La mesa estaba puesta, había flores en los floreros, menús en las servilletas blancas, agua en los vasos y grandes abanicos de mimbre que proporcionaban una brisa fresca. "Cambio de horario", anunció la secretaria de prensa Sarah Sanders. Algo andaba mal. Después se supo. Trump dio un portazo al almuerzo con Kim y la cumbre terminó en un verdadero fracaso. No hubo acuerdo para frenar el uso de armas nucleares de Corea del Norte.

Trump se negó a levantar las sanciones. La cumbre entre el presidente de Estados Unidos, Donald Trump, y el líder de la República Popular de Corea del Norte, Kim Jong-un, concluyó ayer sin acuerdos tras la negativa del mandatario estadounidense de levantar las sanciones a Pionyang.

"Kim propuso desmantelar el complejo nuclear de Yongbyon a cambio del levantamiento de nuestras sanciones, pero no podíamos aceptarlo", afirmó Trump, quien agregó que aunque esta central nuclear es "muy grande" no es "lo bastante grande".

 Dispares. El punto de partida no podía ser más dispar: ambas partes están enemistadas enconadamente desde hace 70 años. Una es comunista, la otra, capitalista; una extremadamente pobre, la otra rica; una tiene un régimen autoritario, la otra es símbolo de libertad y democracia; una quiere convertirse en potencia atómica, la otra posee un gran arsenal nuclear.

2 Días
del encuentro entre ambos mandatarios se redujeron a cero.

Apuntes

Lo bueno. La buena noticia del encuentro de Trump y Kim es que existe el deseo de un entendimiento y que la amenaza de una escalada se ha desactivado, o al menos atenuado, mediante las conversaciones directas.
 
Mensaje. Pero el mensaje más importante es que la política de símbolos de dos showmen no es suficiente.
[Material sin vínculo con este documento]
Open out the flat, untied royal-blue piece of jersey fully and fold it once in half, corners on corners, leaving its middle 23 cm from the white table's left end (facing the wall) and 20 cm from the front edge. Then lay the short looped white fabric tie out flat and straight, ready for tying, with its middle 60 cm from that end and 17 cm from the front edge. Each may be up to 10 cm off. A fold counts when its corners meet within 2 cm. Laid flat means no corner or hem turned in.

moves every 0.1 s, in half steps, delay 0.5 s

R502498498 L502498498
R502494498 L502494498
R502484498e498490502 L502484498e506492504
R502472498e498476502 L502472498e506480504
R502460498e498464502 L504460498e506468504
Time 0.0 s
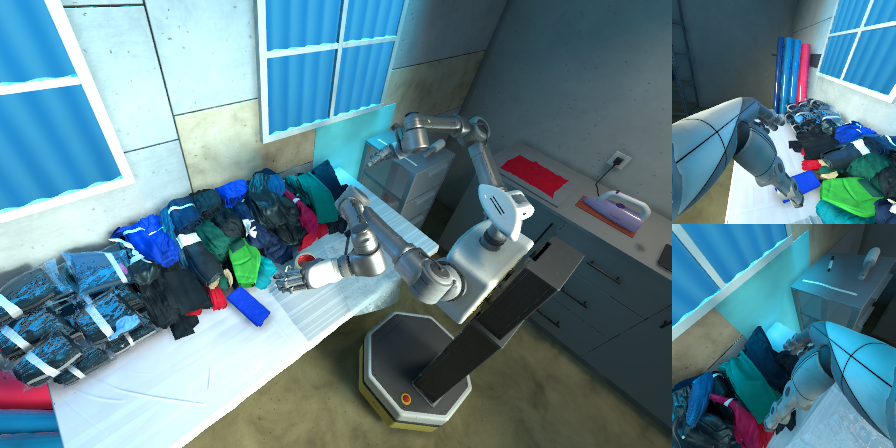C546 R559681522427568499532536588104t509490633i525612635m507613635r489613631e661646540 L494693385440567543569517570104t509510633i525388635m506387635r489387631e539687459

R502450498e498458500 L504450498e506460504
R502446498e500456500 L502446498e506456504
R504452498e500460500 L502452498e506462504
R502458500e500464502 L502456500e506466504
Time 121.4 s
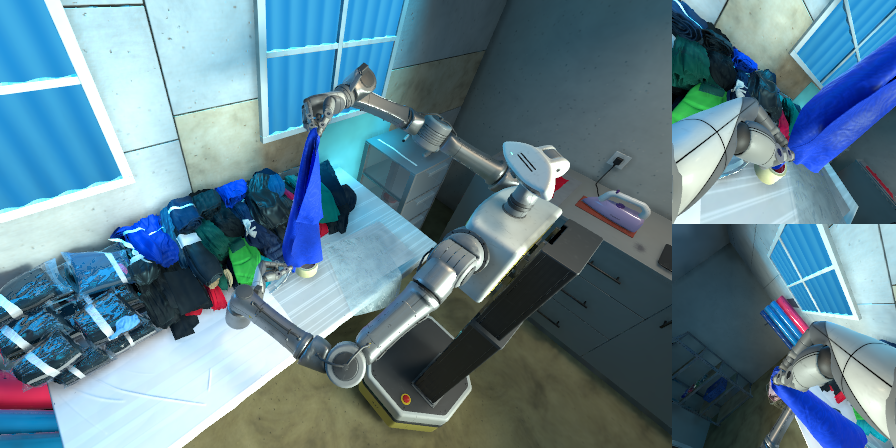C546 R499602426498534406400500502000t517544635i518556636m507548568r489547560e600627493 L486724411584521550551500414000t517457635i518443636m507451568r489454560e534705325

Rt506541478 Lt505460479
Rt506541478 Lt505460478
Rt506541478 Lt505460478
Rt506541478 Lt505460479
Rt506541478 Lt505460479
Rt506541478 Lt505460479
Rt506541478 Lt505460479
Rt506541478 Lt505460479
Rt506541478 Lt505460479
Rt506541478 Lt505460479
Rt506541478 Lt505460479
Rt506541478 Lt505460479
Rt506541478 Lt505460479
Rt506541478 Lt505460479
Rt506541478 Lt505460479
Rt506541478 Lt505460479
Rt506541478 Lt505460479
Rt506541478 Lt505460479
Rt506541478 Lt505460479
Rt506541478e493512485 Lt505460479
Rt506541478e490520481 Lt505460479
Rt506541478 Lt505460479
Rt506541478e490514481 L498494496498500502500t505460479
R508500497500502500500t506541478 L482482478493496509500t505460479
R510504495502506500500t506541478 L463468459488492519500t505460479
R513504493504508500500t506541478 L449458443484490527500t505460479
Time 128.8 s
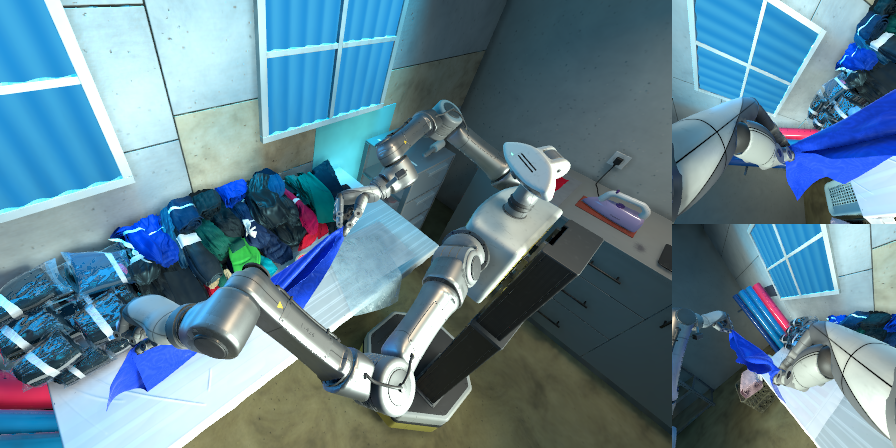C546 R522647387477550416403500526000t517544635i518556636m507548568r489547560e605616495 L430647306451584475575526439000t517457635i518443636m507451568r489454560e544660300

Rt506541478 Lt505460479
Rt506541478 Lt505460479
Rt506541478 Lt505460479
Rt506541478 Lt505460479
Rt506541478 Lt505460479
El paso siguiente debería ser que todos los actores de la región -Corea del Sur, Japón y China- se sienten a una mesa con Estados Unidos y Corea del Norte para buscar caminos viables hacia una desnuclearización. Solo así se puede poner la piedra angular de una paz duradera en la región.
 
Aliados. Los aliados de Estados Unidos, Corea del Sur y Japón, quieren en cambio garantías de que Corea del Norte desmonte efectivamente su programa de armas atómicas y poner fin al desarrollo de misiles intercontinentales. Sus ciudadanos ya no quieren oír sirenas resonando en el centro de Tokio o de Seúl porque Corea del Norte lanza un misil que podría equiparse con cabezas nucleares.
 
Kim Jong-Un no se fue con las manos vacías tras la cumbre

 

El hecho de que ambos contrincantes  se hayan reunido a conversar tiene, sobre todo, razones de política interna. Kim quería y quiere demostrar a su séquito que puede forzar al "archienemigo capitalista" a sostener conversaciones directas a un mismo nivel. Con su arriesgada estrategia de escalada, el joven gobernante ha podido apaciguar a los halcones dentro del partido y el Ejército, y ampliar su poder.
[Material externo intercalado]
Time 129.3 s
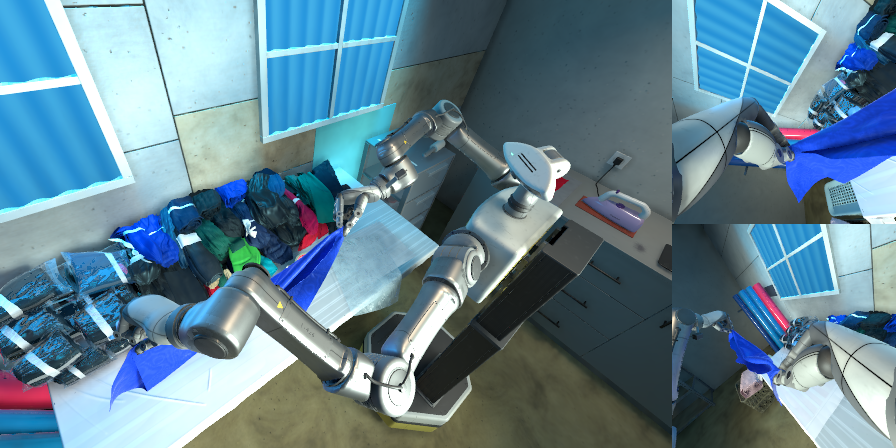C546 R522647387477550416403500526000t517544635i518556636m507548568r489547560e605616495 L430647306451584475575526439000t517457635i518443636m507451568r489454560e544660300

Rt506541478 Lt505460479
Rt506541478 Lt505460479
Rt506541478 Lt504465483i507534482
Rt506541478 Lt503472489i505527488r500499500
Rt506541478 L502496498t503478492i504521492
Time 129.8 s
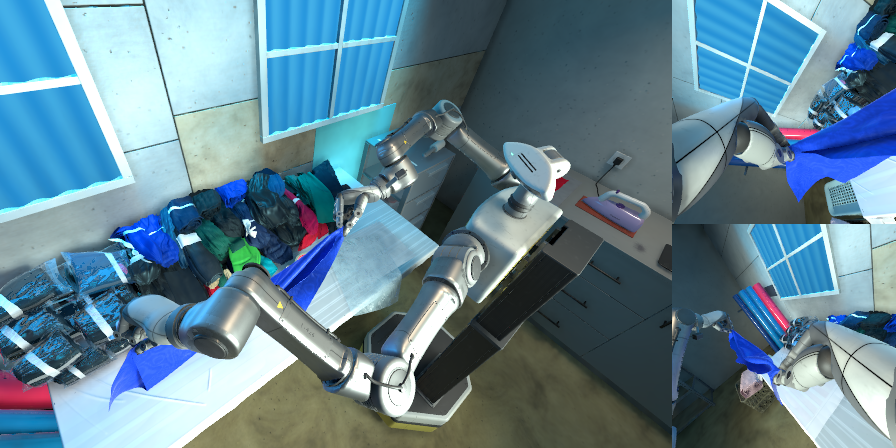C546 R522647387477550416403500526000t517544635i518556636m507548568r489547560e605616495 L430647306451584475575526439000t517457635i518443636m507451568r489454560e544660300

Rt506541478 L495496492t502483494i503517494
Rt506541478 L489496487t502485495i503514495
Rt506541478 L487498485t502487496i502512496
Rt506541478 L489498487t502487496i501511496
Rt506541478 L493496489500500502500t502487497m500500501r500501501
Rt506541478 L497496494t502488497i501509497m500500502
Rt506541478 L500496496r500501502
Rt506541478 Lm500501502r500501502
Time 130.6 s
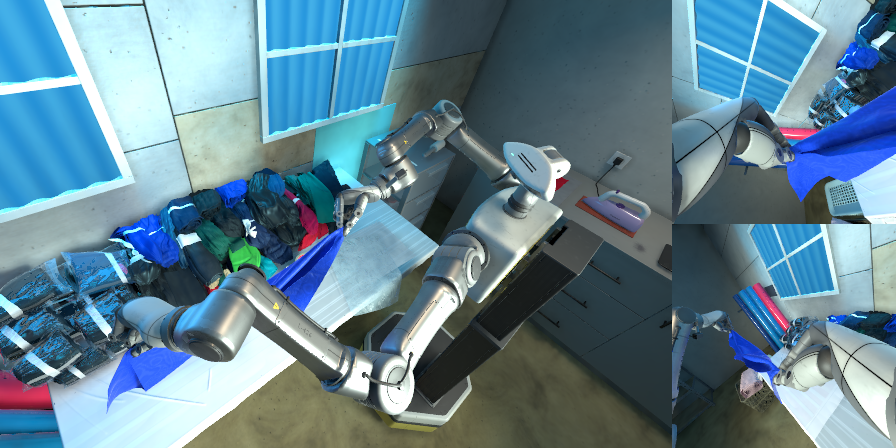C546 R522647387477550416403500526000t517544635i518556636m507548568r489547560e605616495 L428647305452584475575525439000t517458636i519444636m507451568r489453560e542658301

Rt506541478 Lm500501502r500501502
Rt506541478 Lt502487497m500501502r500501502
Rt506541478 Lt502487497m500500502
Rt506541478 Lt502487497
Trump. Para Trump, sin embargo, esta será una pérdida que puede capear. Un "mal acuerdo", en el que hubiera concedido demasiado, habría inspirado años de debate y rechazo por parte de las élites de la política exterior de Estados Unidos. Este desenlace, en cambio, es algo que se puede salvar a través de conversaciones.